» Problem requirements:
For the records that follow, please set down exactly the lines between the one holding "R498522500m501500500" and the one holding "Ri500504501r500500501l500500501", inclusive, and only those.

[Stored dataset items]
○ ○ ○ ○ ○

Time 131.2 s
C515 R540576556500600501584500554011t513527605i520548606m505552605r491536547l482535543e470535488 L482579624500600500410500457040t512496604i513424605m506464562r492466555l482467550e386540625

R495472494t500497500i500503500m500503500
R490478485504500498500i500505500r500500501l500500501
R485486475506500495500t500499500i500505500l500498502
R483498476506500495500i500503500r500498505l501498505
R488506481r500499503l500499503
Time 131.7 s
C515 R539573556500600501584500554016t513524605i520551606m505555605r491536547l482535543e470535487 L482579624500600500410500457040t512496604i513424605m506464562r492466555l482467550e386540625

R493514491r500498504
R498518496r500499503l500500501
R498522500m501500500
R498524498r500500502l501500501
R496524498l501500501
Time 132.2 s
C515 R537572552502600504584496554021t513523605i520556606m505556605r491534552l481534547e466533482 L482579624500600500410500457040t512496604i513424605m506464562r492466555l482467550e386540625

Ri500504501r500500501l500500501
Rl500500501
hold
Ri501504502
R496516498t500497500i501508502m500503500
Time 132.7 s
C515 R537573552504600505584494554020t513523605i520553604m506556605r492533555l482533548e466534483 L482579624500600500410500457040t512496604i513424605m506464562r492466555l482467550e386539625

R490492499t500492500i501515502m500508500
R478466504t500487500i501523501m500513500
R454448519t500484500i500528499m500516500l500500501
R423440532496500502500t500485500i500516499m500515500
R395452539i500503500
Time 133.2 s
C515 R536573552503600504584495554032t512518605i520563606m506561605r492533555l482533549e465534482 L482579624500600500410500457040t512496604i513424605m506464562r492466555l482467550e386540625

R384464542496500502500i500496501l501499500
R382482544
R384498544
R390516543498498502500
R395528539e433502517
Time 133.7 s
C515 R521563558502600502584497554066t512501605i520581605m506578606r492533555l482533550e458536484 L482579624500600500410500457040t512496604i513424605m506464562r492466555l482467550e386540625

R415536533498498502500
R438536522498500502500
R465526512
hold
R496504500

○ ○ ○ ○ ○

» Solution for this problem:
R498522500m501500500
R498524498r500500502l501500501
R496524498l501500501
Time 132.2 s
C515 R537572552502600504584496554021t513523605i520556606m505556605r491534552l481534547e466533482 L482579624500600500410500457040t512496604i513424605m506464562r492466555l482467550e386540625

Ri500504501r500500501l500500501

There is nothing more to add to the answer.